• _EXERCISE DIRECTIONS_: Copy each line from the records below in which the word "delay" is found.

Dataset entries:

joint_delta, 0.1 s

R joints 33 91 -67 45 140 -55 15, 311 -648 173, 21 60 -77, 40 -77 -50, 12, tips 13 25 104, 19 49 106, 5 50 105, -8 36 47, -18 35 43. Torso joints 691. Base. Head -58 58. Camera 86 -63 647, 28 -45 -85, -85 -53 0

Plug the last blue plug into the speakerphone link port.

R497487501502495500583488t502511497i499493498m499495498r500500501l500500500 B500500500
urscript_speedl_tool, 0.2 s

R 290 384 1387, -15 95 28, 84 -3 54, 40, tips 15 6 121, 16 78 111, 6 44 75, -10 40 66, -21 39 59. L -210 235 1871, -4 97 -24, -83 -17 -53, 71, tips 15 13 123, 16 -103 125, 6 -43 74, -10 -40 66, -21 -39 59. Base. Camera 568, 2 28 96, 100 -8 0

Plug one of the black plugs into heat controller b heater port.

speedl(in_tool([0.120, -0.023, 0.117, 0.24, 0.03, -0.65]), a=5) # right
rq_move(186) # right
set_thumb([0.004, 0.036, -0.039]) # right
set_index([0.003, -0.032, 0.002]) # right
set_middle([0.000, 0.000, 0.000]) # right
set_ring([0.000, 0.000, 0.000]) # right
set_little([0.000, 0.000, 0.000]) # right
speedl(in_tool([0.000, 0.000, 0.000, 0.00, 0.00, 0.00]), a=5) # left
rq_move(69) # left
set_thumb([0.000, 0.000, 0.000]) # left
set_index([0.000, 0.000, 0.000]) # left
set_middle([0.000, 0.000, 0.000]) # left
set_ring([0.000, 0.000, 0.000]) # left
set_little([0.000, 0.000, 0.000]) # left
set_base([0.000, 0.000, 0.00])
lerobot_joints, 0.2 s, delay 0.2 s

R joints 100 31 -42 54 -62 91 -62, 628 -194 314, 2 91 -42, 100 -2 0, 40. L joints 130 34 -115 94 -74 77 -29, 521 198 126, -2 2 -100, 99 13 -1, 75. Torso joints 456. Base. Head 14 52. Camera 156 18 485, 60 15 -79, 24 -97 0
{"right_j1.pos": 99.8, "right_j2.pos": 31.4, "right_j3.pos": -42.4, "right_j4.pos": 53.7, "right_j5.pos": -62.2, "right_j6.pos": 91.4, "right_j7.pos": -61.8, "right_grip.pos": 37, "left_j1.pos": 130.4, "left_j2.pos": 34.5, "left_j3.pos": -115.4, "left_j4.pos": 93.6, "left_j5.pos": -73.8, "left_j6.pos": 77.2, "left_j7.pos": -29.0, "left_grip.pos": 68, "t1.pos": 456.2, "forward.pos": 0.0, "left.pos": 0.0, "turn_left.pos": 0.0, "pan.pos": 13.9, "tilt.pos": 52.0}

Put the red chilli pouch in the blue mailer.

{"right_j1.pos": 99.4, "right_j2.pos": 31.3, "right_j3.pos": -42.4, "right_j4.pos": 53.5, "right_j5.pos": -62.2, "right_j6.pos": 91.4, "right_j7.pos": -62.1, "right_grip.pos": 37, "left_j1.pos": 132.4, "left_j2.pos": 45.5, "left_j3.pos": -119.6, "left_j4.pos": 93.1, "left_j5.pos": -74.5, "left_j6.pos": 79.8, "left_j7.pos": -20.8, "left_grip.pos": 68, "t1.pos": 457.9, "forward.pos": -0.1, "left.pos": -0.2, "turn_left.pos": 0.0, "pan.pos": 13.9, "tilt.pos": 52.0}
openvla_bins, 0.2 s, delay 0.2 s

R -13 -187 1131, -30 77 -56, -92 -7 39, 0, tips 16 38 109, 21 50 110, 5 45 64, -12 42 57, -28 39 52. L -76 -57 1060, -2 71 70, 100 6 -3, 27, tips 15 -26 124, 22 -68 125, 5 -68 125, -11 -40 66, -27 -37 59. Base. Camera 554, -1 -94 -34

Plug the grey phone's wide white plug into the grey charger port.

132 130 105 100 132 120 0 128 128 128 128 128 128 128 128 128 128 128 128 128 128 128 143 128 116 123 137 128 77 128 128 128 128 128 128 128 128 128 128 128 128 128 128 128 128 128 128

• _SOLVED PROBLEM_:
lerobot_joints, 0.2 s, delay 0.2 s
openvla_bins, 0.2 s, delay 0.2 s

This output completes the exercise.